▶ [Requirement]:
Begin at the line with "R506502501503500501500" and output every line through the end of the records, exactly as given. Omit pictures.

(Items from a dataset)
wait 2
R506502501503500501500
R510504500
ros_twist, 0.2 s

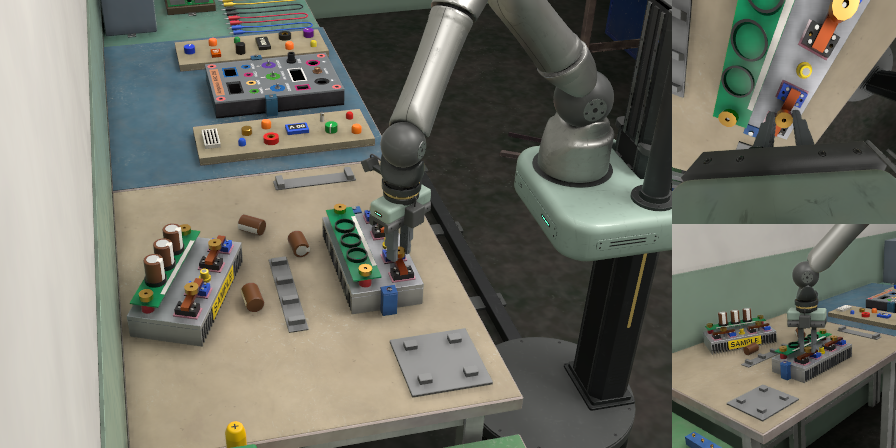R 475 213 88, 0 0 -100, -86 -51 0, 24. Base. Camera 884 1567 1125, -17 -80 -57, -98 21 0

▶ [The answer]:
R506502501503500501500
R510504500
ros_twist, 0.2 s

R 475 213 88, 0 0 -100, -86 -51 0, 24. Base. Camera 884 1567 1125, -17 -80 -57, -98 21 0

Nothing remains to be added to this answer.